Represents a separation matrix W^kIn the nth row of (1), the superscript H denotes the conjugate transpose, x^kRepresenting the mixed signal vector in the k-th frequency band,

m represents the total number of microphones, G' (. cndot.) represents the first derivative of G (-), G (r)_n)＝r_n，G'(r_n)＝1；e_nRepresenting a unit vector, the nth element is 1 and the remaining elements are 0.

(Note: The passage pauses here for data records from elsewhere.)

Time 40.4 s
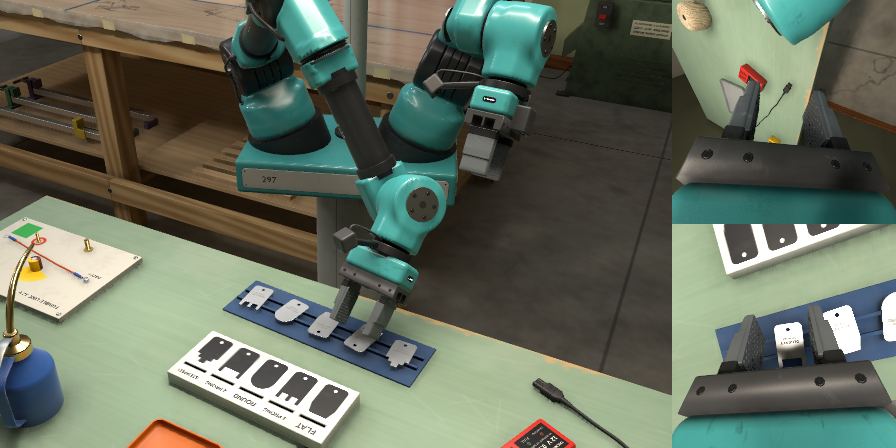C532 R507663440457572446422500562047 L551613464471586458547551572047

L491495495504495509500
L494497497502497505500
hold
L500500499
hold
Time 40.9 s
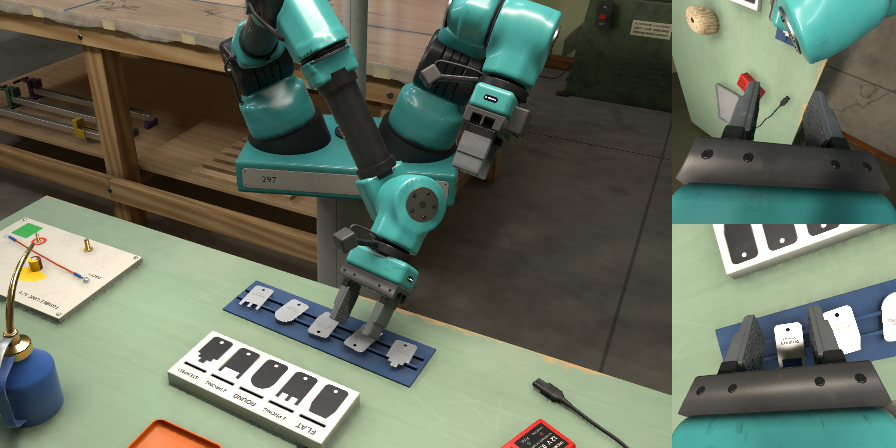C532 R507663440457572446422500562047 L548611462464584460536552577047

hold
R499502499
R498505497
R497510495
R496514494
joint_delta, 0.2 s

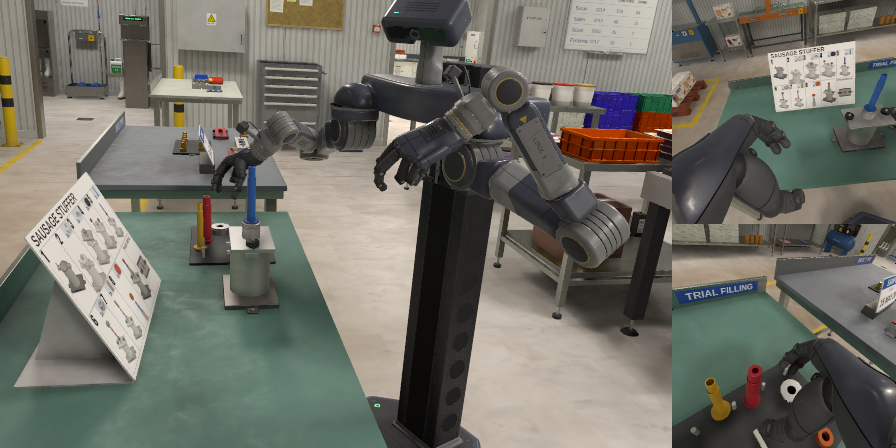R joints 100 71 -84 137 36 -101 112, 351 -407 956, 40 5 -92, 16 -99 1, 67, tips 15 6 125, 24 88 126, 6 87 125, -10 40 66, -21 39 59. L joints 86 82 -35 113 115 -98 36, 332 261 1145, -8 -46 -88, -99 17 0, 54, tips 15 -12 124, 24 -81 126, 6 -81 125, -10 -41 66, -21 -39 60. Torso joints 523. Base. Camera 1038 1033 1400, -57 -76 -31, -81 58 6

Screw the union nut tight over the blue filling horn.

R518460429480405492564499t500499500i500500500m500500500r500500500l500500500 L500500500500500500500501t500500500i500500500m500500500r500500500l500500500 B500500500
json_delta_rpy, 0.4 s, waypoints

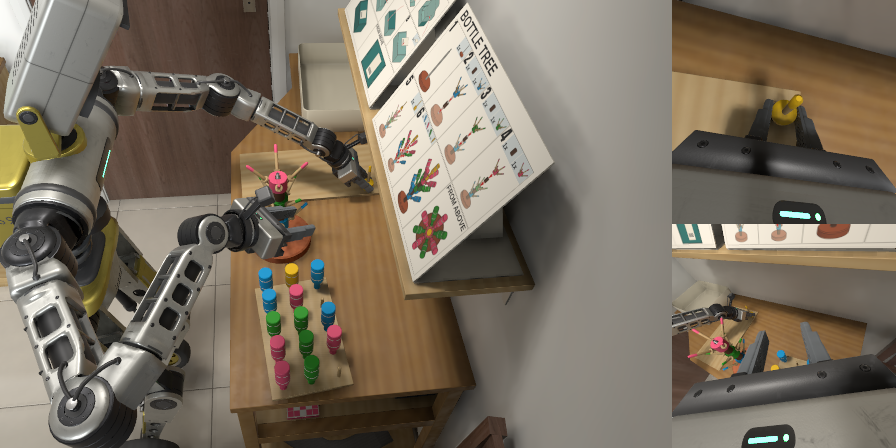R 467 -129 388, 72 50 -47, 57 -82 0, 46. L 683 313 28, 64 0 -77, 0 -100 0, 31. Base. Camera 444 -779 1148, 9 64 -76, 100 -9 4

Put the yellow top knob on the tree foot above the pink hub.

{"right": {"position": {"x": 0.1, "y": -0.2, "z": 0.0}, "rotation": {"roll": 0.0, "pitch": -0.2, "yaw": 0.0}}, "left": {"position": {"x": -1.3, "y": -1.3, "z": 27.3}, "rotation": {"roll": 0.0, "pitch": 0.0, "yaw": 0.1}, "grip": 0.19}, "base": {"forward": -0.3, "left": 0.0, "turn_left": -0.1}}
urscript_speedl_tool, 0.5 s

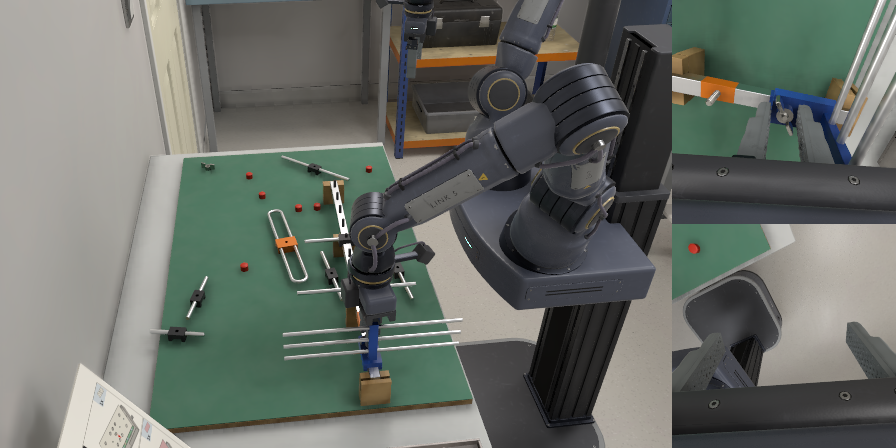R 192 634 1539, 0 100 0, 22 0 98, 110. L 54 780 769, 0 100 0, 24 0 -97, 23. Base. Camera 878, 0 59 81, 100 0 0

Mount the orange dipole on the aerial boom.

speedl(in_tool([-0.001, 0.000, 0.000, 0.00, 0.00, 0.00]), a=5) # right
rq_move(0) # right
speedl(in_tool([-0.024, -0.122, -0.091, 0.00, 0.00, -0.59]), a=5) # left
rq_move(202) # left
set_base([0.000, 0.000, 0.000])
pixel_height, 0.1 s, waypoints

6. The method according to claim 4, wherein the multi-channel non-negative matrix decomposition is selected as the source signal model in step (1), and the cost function is:

where t is a time frame index, t_kl,n and v_lt,nRespectively, a base and an activation parameter of different sound sources, wherein l is an index of the base, N is a source signal index, and N is 1,2, …, N and N are the total number of source signals; k is a frequency index and K is 1,2, …, K being the total number of frequency bands;

t-th frame, detW, representing the n-th estimated signal in the k-th frequency band^kIs a determinant of a separation matrix within the k-th frequency band;

wherein t_kl,n and v_lt,nThe update rules of (1) are respectively:

wherein ,

represents the mean of the samples, e_nRepresenting a unit vector, the nth element is 1, the rest elements are 0, and l' is a new index of the base;

represents a separation matrix W^kAnd the superscript H on the nth row of (a) indicates the conjugate transpose.

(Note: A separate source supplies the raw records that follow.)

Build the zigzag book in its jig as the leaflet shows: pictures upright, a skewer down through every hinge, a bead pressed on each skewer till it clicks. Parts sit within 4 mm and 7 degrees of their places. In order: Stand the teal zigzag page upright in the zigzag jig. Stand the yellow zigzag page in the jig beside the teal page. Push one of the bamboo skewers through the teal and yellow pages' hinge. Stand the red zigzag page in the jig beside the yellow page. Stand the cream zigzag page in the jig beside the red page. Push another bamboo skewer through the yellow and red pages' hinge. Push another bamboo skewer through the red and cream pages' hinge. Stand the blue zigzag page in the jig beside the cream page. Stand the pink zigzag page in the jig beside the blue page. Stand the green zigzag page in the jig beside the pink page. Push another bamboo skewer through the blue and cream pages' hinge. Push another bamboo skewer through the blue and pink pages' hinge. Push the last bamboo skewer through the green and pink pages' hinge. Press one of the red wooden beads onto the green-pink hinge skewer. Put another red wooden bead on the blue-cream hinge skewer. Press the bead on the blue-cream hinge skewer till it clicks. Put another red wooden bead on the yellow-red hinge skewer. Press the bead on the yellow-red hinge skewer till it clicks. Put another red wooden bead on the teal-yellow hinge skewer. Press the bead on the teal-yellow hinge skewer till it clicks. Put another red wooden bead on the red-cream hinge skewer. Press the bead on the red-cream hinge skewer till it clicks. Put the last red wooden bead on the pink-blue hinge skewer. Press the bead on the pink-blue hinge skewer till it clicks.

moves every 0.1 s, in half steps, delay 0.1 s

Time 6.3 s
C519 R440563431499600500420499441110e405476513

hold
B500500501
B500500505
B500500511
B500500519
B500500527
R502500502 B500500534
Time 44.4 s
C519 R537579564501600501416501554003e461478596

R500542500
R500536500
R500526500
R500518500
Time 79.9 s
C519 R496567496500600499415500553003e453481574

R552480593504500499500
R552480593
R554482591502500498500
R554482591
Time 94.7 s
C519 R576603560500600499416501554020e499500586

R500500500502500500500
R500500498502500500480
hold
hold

7. The method according to claim 1, wherein in the step 4, the amplitude warping is performed on the separation matrix according to a minimum distortion criterion, and the specific steps are as follows:

W^k←(W^k(W^k)^H)^-1/2W^k

wherein K is a frequency index, K is 1,2, …, and K is the total number of frequency bands; w^kThe separation matrix representing the k-th band and the superscript H the conjugate transpose.

8. The method according to claim 7, wherein the step 5 comprises the following steps: separating the separation matrix W obtained in the step 4^kWith the mixed speech time-frequency domain signal x to be processed^kMultiplying to estimate the separated time-frequency domain speech signal y^k。

9. The method for separating a voice signal of a location close to a sound source according to claim 1, wherein the step 6 comprises the following steps: and 5, performing short-time Fourier inverse transformation on the time-frequency domain voice signal estimated in the step 5 to obtain a separated time-domain voice signal.